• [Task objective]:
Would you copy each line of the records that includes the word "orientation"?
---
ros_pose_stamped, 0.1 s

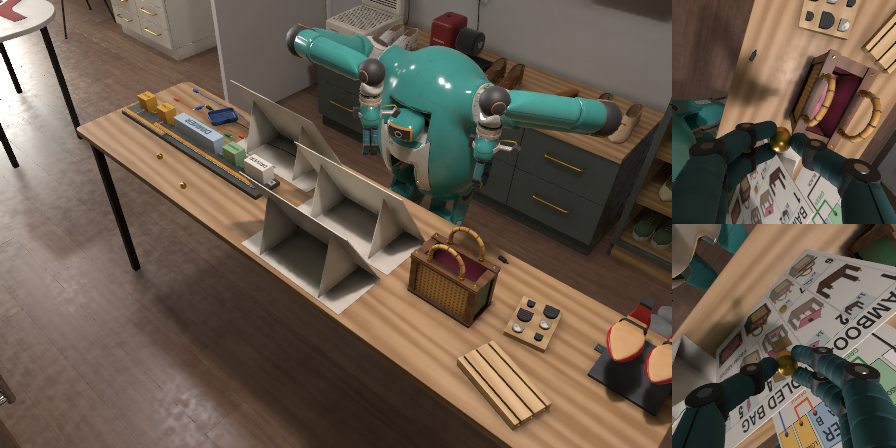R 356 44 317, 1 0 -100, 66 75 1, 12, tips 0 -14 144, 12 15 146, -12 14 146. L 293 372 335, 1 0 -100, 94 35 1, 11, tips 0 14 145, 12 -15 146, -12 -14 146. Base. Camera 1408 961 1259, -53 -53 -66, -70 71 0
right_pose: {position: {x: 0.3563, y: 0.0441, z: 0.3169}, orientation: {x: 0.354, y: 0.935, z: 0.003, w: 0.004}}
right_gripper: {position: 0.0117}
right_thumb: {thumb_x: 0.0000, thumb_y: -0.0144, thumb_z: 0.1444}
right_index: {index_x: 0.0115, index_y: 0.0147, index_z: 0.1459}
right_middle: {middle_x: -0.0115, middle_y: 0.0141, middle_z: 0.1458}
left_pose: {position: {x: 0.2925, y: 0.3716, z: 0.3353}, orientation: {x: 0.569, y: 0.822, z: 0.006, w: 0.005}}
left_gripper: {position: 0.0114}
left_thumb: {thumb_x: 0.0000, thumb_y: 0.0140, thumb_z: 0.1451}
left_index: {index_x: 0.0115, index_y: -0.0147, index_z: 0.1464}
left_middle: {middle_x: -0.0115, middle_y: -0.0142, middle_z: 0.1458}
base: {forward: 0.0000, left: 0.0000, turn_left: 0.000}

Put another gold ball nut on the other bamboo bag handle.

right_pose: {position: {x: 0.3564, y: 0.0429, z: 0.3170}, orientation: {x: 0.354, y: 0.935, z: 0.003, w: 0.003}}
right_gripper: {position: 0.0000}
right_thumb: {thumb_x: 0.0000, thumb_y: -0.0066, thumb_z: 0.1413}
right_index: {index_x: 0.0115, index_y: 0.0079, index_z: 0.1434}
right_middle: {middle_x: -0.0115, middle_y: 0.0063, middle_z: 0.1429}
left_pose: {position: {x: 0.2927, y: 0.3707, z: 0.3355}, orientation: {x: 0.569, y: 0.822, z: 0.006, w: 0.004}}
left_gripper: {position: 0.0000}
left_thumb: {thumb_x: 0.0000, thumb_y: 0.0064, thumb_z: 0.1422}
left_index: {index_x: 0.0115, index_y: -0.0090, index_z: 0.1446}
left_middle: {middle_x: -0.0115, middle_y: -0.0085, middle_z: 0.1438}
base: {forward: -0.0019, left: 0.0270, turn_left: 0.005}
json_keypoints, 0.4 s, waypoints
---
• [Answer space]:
right_pose: {position: {x: 0.3563, y: 0.0441, z: 0.3169}, orientation: {x: 0.354, y: 0.935, z: 0.003, w: 0.004}}
left_pose: {position: {x: 0.2925, y: 0.3716, z: 0.3353}, orientation: {x: 0.569, y: 0.822, z: 0.006, w: 0.005}}
right_pose: {position: {x: 0.3564, y: 0.0429, z: 0.3170}, orientation: {x: 0.354, y: 0.935, z: 0.003, w: 0.003}}
left_pose: {position: {x: 0.2927, y: 0.3707, z: 0.3355}, orientation: {x: 0.569, y: 0.822, z: 0.006, w: 0.004}}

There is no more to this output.